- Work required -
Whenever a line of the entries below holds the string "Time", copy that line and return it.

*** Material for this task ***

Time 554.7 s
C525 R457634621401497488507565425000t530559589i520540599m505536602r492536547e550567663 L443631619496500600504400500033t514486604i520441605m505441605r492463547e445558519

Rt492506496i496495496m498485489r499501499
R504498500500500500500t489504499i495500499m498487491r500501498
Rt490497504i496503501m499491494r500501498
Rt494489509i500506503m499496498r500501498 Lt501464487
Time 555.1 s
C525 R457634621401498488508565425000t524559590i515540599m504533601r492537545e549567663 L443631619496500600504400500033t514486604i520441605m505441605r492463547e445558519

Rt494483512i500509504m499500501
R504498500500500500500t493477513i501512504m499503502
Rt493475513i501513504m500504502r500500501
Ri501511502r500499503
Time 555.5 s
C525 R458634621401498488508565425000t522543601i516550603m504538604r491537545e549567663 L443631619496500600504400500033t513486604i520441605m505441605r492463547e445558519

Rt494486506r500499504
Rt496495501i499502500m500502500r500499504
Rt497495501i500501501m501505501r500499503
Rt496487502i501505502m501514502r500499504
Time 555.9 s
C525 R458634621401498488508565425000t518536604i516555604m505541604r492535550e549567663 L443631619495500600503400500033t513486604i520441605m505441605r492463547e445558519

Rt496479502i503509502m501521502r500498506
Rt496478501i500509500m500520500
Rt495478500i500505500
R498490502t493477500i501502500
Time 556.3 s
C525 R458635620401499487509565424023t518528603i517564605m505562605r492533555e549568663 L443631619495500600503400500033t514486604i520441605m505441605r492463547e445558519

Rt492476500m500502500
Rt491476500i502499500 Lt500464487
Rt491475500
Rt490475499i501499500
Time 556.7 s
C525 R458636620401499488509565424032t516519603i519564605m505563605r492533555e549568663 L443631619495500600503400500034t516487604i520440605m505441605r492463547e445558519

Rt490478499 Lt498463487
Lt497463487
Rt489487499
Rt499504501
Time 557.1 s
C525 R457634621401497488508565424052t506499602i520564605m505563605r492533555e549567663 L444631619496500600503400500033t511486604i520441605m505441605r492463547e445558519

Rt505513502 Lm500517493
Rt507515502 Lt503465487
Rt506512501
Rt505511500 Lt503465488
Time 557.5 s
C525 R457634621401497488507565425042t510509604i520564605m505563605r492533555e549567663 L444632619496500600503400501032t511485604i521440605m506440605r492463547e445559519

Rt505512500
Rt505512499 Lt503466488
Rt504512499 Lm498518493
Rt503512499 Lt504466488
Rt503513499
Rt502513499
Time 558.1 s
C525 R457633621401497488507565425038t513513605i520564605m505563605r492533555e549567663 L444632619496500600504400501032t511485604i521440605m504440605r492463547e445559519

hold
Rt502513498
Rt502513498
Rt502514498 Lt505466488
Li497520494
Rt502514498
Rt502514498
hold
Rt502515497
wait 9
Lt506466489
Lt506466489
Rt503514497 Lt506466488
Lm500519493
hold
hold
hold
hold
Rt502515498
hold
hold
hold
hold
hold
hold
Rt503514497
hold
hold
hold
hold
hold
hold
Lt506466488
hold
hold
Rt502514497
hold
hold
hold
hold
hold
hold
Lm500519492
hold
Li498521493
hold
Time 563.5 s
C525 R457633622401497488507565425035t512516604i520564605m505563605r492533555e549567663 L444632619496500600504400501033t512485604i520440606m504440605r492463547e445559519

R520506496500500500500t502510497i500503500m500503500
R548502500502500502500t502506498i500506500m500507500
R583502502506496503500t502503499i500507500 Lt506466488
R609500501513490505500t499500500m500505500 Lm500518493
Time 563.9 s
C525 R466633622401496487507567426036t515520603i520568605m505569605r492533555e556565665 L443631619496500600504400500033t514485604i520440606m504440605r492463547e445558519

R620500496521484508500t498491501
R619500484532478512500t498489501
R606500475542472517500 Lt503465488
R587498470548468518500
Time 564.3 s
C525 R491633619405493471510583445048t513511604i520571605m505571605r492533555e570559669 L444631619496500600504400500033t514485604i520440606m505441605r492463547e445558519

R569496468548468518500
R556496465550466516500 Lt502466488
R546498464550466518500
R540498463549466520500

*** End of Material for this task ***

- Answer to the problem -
Time 554.7 s
Time 555.1 s
Time 555.5 s
Time 555.9 s
Time 556.3 s
Time 556.7 s
Time 557.1 s
Time 557.5 s
Time 558.1 s
Time 563.5 s
Time 563.9 s
Time 564.3 s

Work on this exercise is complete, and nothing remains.